Explanation:
When a charged particle moves in a magnetic field, it experiences a magnetic force that acts perpendicular to both the velocity of the particle and the magnetic field. This force causes the particle to move in a circular path.

Given:
Initial velocity (v) of the charged particle
Initial magnetic field strength (B)
Final velocity of the charged particle = 2v
Final magnetic field strength = B/2

Formula:
The force experienced by a charged particle moving in a magnetic field is given by the formula:

F = qvB sinθ

Where:
F = Magnetic force
q = Charge of the particle
v = Velocity of the particle
B = Magnetic field strength
θ = Angle between the velocity and magnetic field

Analysis:
We need to find the change in radius of the circular path when the velocity of the charged particle is doubled and the strength of the magnetic field is halved.

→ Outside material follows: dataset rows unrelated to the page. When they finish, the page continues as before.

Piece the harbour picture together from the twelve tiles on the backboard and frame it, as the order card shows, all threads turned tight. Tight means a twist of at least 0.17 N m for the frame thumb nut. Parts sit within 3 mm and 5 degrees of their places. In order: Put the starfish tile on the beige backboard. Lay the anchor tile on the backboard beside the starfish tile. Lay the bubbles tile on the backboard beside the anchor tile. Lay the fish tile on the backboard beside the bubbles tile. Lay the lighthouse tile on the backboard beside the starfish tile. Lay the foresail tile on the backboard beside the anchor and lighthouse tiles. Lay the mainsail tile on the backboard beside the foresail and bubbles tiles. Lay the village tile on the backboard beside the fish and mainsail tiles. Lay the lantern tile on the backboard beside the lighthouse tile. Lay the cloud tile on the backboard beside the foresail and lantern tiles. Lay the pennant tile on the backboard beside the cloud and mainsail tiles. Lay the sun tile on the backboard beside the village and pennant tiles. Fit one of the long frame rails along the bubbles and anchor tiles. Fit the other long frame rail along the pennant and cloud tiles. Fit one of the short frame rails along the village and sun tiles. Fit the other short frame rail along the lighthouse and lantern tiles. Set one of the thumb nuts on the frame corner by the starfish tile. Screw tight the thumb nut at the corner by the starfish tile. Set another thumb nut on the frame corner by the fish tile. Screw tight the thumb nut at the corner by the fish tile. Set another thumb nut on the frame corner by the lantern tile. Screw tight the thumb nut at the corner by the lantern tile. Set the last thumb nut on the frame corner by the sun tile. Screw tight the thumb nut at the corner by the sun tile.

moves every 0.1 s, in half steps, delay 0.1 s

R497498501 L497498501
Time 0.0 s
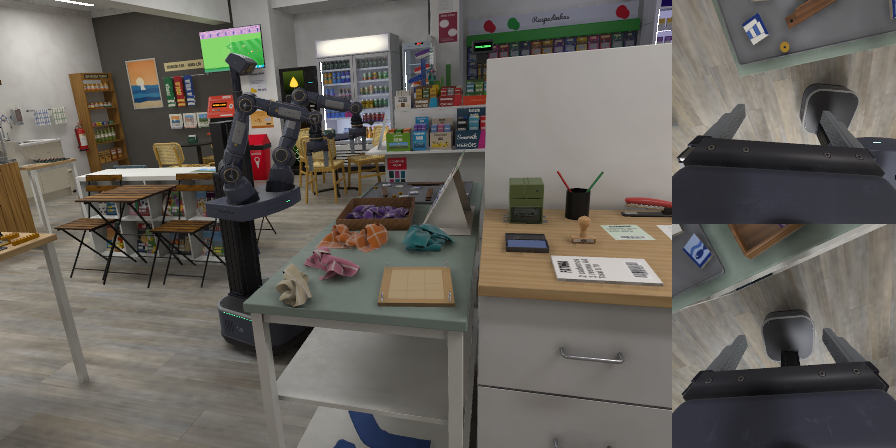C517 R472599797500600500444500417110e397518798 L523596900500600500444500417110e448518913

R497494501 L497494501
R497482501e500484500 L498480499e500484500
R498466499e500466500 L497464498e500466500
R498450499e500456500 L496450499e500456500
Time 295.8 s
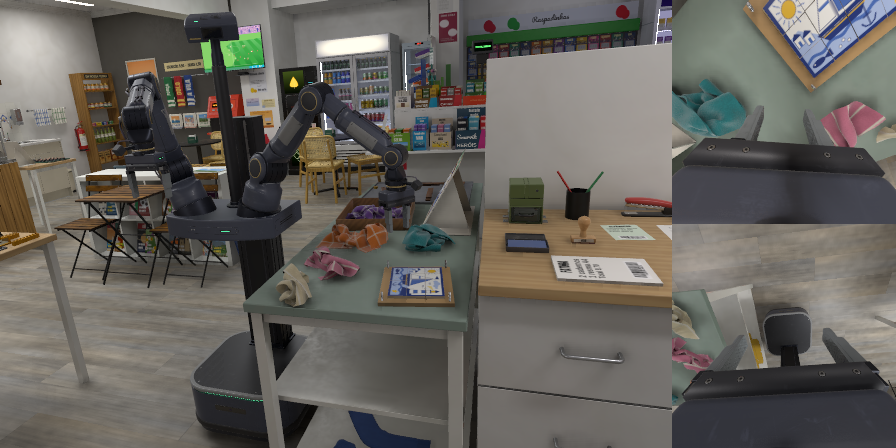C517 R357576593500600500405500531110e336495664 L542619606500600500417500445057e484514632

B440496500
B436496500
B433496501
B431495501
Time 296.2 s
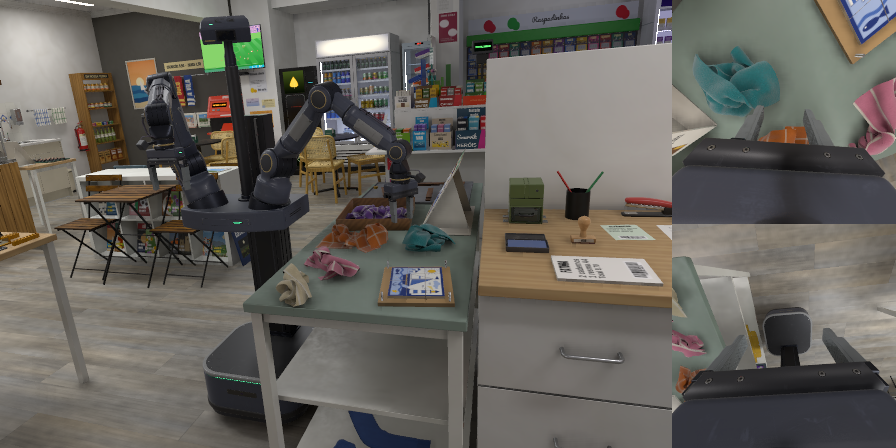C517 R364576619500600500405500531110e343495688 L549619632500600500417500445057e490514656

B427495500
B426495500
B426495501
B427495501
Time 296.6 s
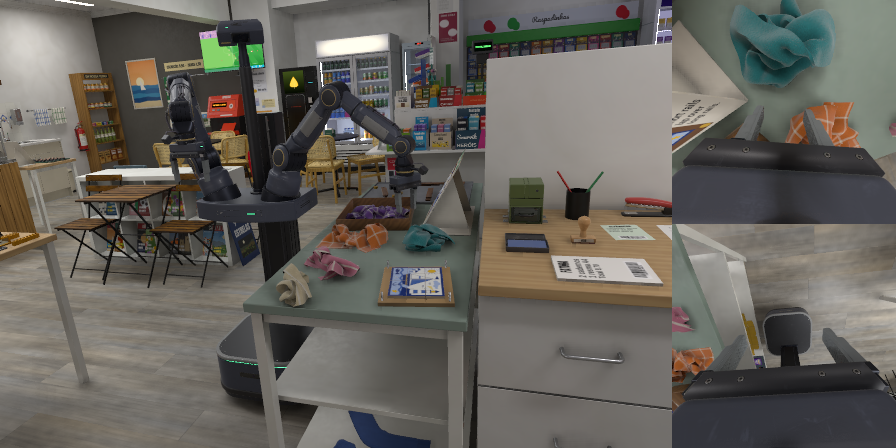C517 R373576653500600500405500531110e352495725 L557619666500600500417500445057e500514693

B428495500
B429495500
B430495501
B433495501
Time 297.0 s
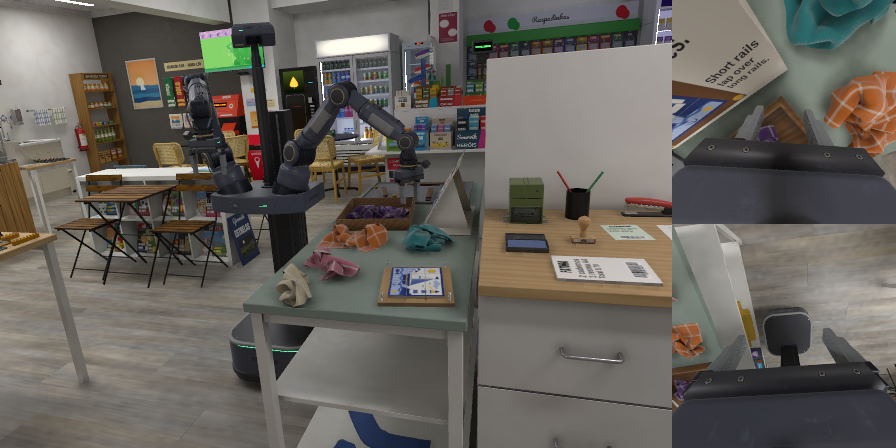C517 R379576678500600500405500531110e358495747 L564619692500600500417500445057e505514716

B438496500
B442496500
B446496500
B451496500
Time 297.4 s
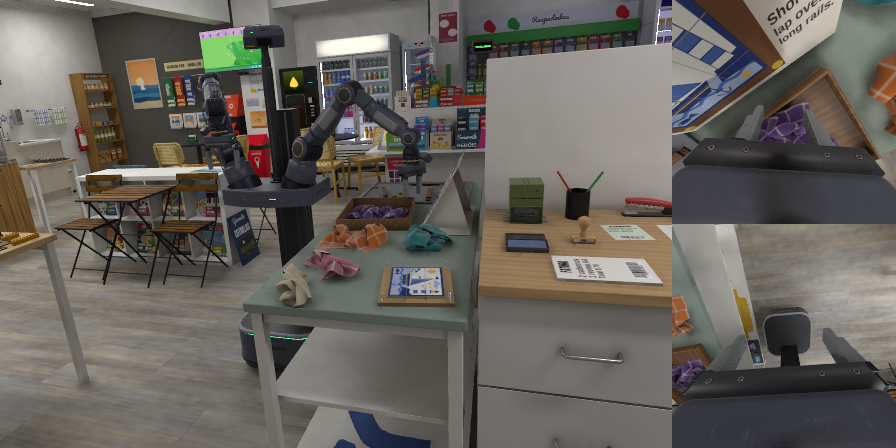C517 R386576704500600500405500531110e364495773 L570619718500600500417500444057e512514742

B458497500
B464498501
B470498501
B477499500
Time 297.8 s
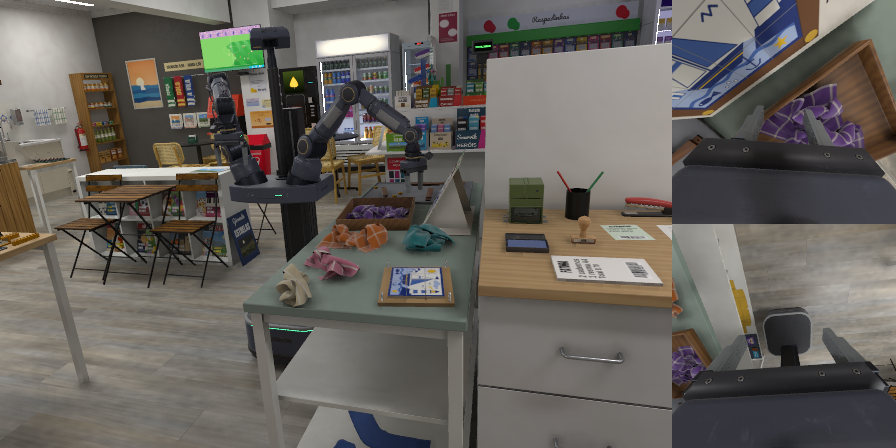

1. Initial radius (r1): When the particle is moving with velocity v in the initial magnetic field B, it follows a circular path. The magnetic force provides the centripetal force required for the circular motion. Therefore, we can equate the magnetic force with the centripetal force:

F = qvB = mv²/r1

Where:
m = Mass of the particle

2. Final radius (r2): When the velocity of the charged particle is doubled (2v) and the strength of the magnetic field is halved (B/2), the magnetic force acting on the particle changes. We can equate the new magnetic force with the centripetal force:

F = q(2v)(B/2) = m(2v)²/r2

Solution:
By comparing the two equations, we can find the relationship between the initial and final radii:

qvB = m(2v)²/r1
q(2v)(B/2) = m(2v)²/r2

Simplifying the equations:

r1 = 2mv/qB
r2 = 4mv/qB

Taking the ratio of r2 and r1:

r2/r1 = (4mv/qB)/(2mv/qB)
r2/r1 = 4/2
r2/r1 = 2

Therefore, the radius becomes 2 times larger when the velocity of the charged particle is doubled and the strength of the magnetic field is halved. Hence, the correct answer is option 'c' - 2 times.